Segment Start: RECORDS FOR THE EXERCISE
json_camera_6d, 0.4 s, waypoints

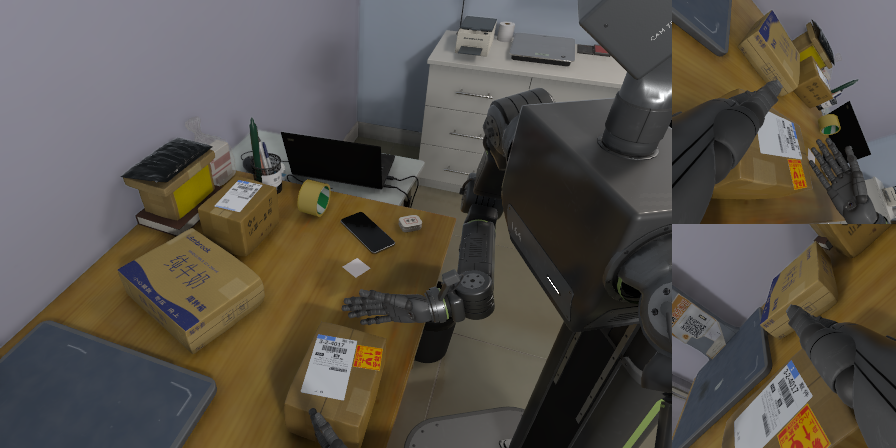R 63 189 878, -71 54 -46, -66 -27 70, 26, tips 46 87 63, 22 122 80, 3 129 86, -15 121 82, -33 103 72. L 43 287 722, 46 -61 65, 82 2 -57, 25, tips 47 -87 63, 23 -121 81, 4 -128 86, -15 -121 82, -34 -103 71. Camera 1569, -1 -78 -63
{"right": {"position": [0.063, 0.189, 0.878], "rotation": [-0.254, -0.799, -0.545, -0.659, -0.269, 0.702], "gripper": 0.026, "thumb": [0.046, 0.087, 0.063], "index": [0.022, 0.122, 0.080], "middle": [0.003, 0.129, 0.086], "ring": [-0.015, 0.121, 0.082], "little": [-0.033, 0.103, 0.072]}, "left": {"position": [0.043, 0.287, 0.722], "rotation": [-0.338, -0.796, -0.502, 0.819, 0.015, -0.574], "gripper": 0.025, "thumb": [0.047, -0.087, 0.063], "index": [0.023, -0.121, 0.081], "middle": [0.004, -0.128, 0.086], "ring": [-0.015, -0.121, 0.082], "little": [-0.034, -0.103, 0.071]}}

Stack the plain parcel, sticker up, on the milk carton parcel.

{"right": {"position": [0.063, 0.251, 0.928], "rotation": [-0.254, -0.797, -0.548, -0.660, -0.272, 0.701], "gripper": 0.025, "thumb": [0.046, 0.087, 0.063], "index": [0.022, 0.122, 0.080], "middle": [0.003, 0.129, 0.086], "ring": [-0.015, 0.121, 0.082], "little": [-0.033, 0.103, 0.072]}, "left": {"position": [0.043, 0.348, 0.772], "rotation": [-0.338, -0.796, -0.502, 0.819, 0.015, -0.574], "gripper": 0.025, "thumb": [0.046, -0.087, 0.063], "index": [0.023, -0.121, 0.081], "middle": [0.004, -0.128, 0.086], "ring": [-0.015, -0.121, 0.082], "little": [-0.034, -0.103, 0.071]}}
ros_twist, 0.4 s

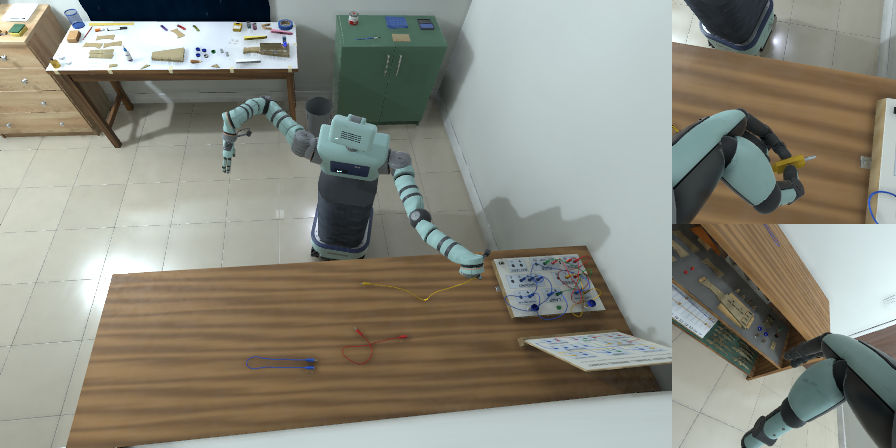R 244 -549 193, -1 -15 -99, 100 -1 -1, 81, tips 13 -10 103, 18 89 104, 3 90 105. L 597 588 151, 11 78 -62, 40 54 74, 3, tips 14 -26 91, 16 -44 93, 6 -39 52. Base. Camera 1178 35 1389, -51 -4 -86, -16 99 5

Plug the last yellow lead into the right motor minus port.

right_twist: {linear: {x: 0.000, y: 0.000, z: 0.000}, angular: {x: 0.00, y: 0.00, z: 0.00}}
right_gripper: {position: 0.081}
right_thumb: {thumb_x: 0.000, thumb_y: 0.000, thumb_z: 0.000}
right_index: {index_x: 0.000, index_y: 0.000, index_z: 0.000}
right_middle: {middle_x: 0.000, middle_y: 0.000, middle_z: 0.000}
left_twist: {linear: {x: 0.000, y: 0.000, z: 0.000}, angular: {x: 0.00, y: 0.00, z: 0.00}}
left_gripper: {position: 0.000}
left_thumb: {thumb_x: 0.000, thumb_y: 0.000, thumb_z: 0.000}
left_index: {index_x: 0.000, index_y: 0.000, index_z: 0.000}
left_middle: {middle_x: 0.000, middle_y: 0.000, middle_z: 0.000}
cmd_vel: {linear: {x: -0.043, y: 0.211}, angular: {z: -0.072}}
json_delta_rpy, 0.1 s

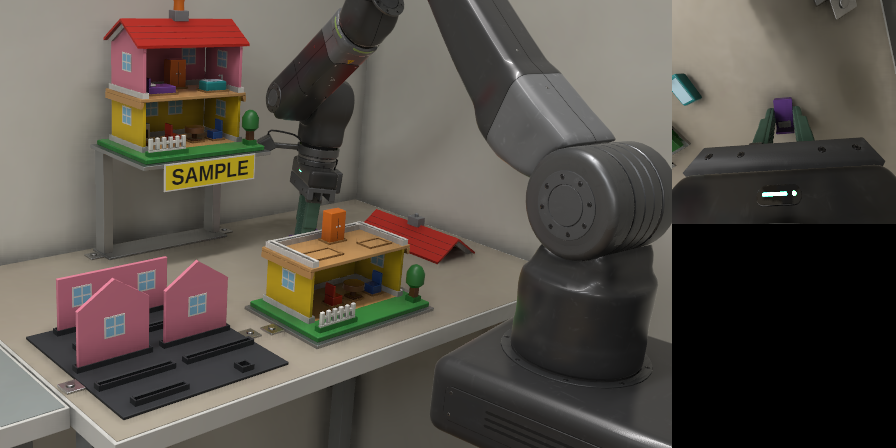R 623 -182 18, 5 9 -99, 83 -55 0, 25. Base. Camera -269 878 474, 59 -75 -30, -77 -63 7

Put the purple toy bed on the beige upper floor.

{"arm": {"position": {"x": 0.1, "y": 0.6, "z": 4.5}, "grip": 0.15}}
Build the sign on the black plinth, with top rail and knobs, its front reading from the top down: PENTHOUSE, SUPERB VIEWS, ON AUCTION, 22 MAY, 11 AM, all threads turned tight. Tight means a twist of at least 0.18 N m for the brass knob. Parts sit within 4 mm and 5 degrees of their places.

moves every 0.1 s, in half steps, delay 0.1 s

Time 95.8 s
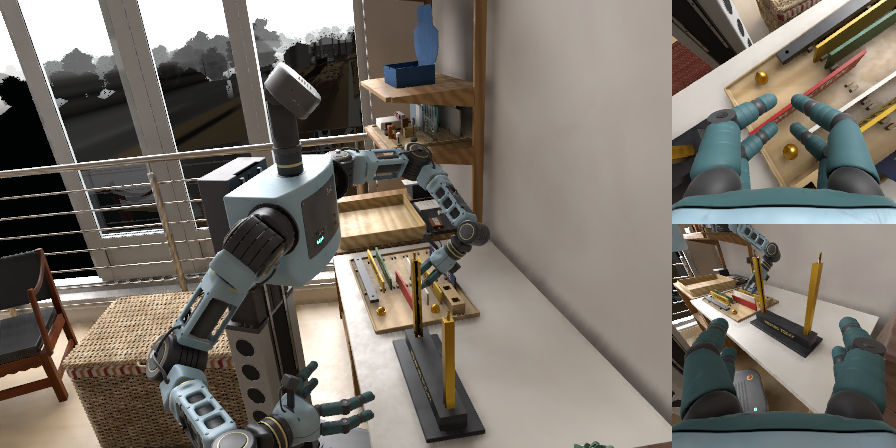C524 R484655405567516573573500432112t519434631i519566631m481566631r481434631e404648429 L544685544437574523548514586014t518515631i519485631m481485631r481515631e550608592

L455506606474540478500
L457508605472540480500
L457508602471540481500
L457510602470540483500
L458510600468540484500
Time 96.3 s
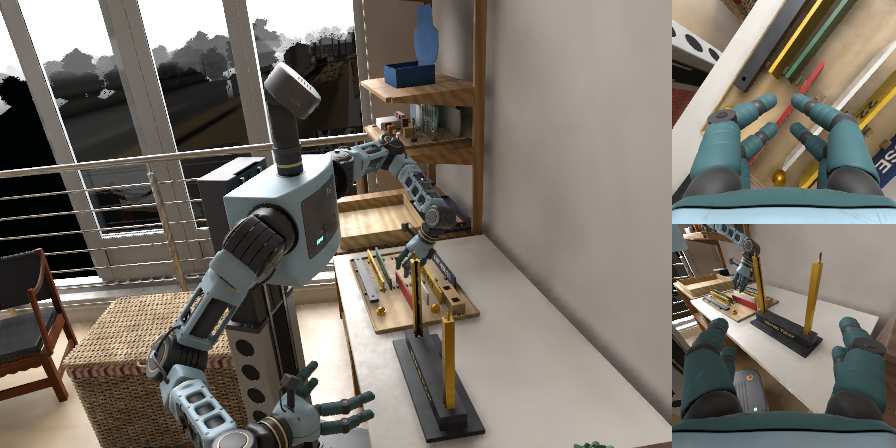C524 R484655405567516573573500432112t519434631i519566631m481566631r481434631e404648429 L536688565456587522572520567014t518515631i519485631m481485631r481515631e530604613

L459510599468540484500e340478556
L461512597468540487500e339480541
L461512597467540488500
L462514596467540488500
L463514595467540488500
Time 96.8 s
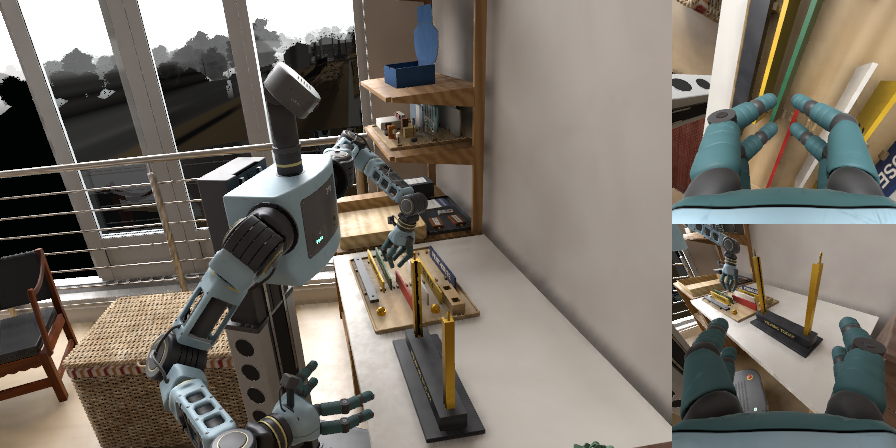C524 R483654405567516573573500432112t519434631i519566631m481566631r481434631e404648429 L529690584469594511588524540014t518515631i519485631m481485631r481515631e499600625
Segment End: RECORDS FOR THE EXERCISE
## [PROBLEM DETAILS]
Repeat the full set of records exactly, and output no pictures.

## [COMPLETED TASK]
json_camera_6d, 0.4 s, waypoints

R 63 189 878, -71 54 -46, -66 -27 70, 26, tips 46 87 63, 22 122 80, 3 129 86, -15 121 82, -33 103 72. L 43 287 722, 46 -61 65, 82 2 -57, 25, tips 47 -87 63, 23 -121 81, 4 -128 86, -15 -121 82, -34 -103 71. Camera 1569, -1 -78 -63
{"right": {"position": [0.063, 0.189, 0.878], "rotation": [-0.254, -0.799, -0.545, -0.659, -0.269, 0.702], "gripper": 0.026, "thumb": [0.046, 0.087, 0.063], "index": [0.022, 0.122, 0.080], "middle": [0.003, 0.129, 0.086], "ring": [-0.015, 0.121, 0.082], "little": [-0.033, 0.103, 0.072]}, "left": {"position": [0.043, 0.287, 0.722], "rotation": [-0.338, -0.796, -0.502, 0.819, 0.015, -0.574], "gripper": 0.025, "thumb": [0.047, -0.087, 0.063], "index": [0.023, -0.121, 0.081], "middle": [0.004, -0.128, 0.086], "ring": [-0.015, -0.121, 0.082], "little": [-0.034, -0.103, 0.071]}}

Stack the plain parcel, sticker up, on the milk carton parcel.

{"right": {"position": [0.063, 0.251, 0.928], "rotation": [-0.254, -0.797, -0.548, -0.660, -0.272, 0.701], "gripper": 0.025, "thumb": [0.046, 0.087, 0.063], "index": [0.022, 0.122, 0.080], "middle": [0.003, 0.129, 0.086], "ring": [-0.015, 0.121, 0.082], "little": [-0.033, 0.103, 0.072]}, "left": {"position": [0.043, 0.348, 0.772], "rotation": [-0.338, -0.796, -0.502, 0.819, 0.015, -0.574], "gripper": 0.025, "thumb": [0.046, -0.087, 0.063], "index": [0.023, -0.121, 0.081], "middle": [0.004, -0.128, 0.086], "ring": [-0.015, -0.121, 0.082], "little": [-0.034, -0.103, 0.071]}}
ros_twist, 0.4 s

R 244 -549 193, -1 -15 -99, 100 -1 -1, 81, tips 13 -10 103, 18 89 104, 3 90 105. L 597 588 151, 11 78 -62, 40 54 74, 3, tips 14 -26 91, 16 -44 93, 6 -39 52. Base. Camera 1178 35 1389, -51 -4 -86, -16 99 5

Plug the last yellow lead into the right motor minus port.

right_twist: {linear: {x: 0.000, y: 0.000, z: 0.000}, angular: {x: 0.00, y: 0.00, z: 0.00}}
right_gripper: {position: 0.081}
right_thumb: {thumb_x: 0.000, thumb_y: 0.000, thumb_z: 0.000}
right_index: {index_x: 0.000, index_y: 0.000, index_z: 0.000}
right_middle: {middle_x: 0.000, middle_y: 0.000, middle_z: 0.000}
left_twist: {linear: {x: 0.000, y: 0.000, z: 0.000}, angular: {x: 0.00, y: 0.00, z: 0.00}}
left_gripper: {position: 0.000}
left_thumb: {thumb_x: 0.000, thumb_y: 0.000, thumb_z: 0.000}
left_index: {index_x: 0.000, index_y: 0.000, index_z: 0.000}
left_middle: {middle_x: 0.000, middle_y: 0.000, middle_z: 0.000}
cmd_vel: {linear: {x: -0.043, y: 0.211}, angular: {z: -0.072}}
json_delta_rpy, 0.1 s

R 623 -182 18, 5 9 -99, 83 -55 0, 25. Base. Camera -269 878 474, 59 -75 -30, -77 -63 7

Put the purple toy bed on the beige upper floor.

{"arm": {"position": {"x": 0.1, "y": 0.6, "z": 4.5}, "grip": 0.15}}
Build the sign on the black plinth, with top rail and knobs, its front reading from the top down: PENTHOUSE, SUPERB VIEWS, ON AUCTION, 22 MAY, 11 AM, all threads turned tight. Tight means a twist of at least 0.18 N m for the brass knob. Parts sit within 4 mm and 5 degrees of their places.

moves every 0.1 s, in half steps, delay 0.1 s

Time 95.8 s
C524 R484655405567516573573500432112t519434631i519566631m481566631r481434631e404648429 L544685544437574523548514586014t518515631i519485631m481485631r481515631e550608592

L455506606474540478500
L457508605472540480500
L457508602471540481500
L457510602470540483500
L458510600468540484500
Time 96.3 s
C524 R484655405567516573573500432112t519434631i519566631m481566631r481434631e404648429 L536688565456587522572520567014t518515631i519485631m481485631r481515631e530604613

L459510599468540484500e340478556
L461512597468540487500e339480541
L461512597467540488500
L462514596467540488500
L463514595467540488500
Time 96.8 s
C524 R483654405567516573573500432112t519434631i519566631m481566631r481434631e404648429 L529690584469594511588524540014t518515631i519485631m481485631r481515631e499600625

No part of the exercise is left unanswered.